STAFFING
Before implementing the new system, some nurses would get 10
patients ready in the morning, while others would prep only a couple;
there was no way to monitor and record daily workloads. We can now
see how hard nurses are working and rotate assignments throughout
the week to even out the workload.
• Seamless communication.
When questions about a patient's history or
pre-procedure care arise in the OR, there's nothing more frustrating than
calling out to pre-op and waiting 5 minutes until the right nurse is locat-
ed. The new process has eliminated that hassle because the surgical
nurses know exactly whom to call to discuss the care of a specific
patient.
You can fix most issues that impact patient flow if you know about
them.
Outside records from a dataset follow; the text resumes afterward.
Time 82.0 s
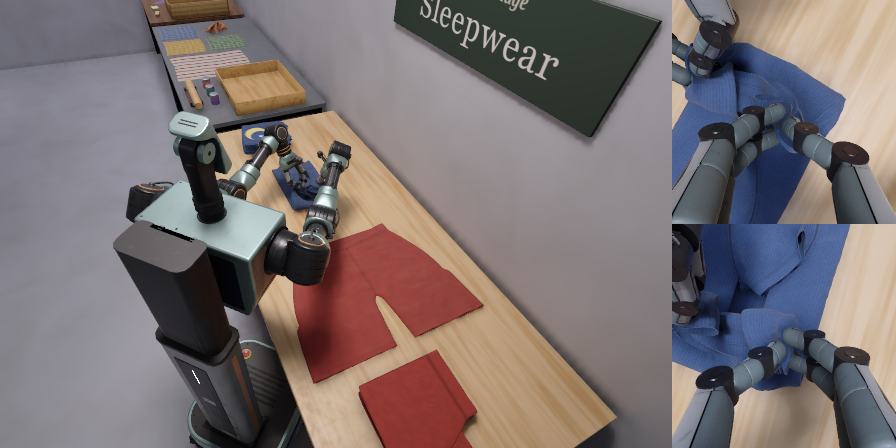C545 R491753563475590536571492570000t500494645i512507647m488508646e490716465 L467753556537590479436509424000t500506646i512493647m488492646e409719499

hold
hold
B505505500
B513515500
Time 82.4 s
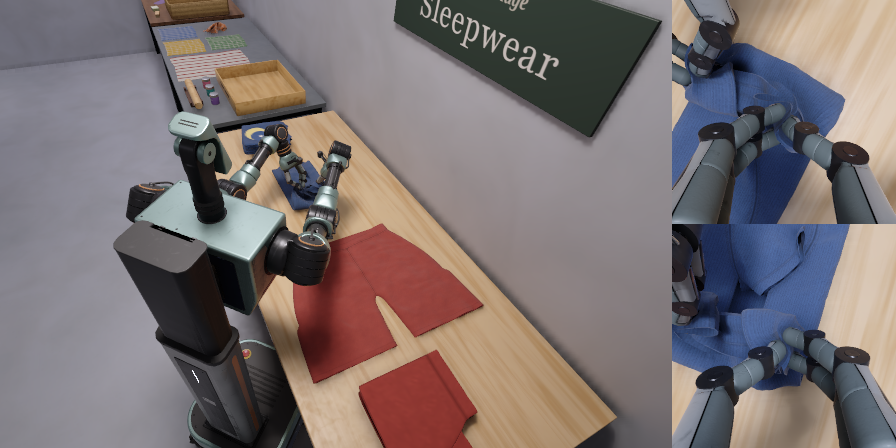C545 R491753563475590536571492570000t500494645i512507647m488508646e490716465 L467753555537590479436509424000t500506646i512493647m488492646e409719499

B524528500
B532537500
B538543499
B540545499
Nurses in the ORs and at the corresponding pre-op beds now
develop a rhythm and rapport throughout the day, which moves
patients along more smoothly. For example, patients aren't always
compliant with pre-op directives or might present with unforeseen
issues that need to be addressed before surgery can commence.
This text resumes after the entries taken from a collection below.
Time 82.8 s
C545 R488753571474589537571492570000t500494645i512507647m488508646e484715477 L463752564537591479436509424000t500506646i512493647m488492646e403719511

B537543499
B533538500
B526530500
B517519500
Those issues used to be communicated inefficiently and sporadically.
Now, with nurses in the ORs and pre-op area in constant communica-
tion, they can react to unforeseen glitches (or efficiencies, for that
matter) related to the care of their patients and adjust the surgical
schedule on the fly.
• Improved patient safety.
Patient handoffs mean more. It's not that
handoffs weren't occurring or weren't effective before, but now the 2
nurses communicating during the transfer of care are directly
involved in prepping the patient for surgery and have ownership in
the case outcome. They're meeting with firsthand knowledge of what
the patient needs and how the case should progress. There's meaning
behind the words that appear in the patient's chart.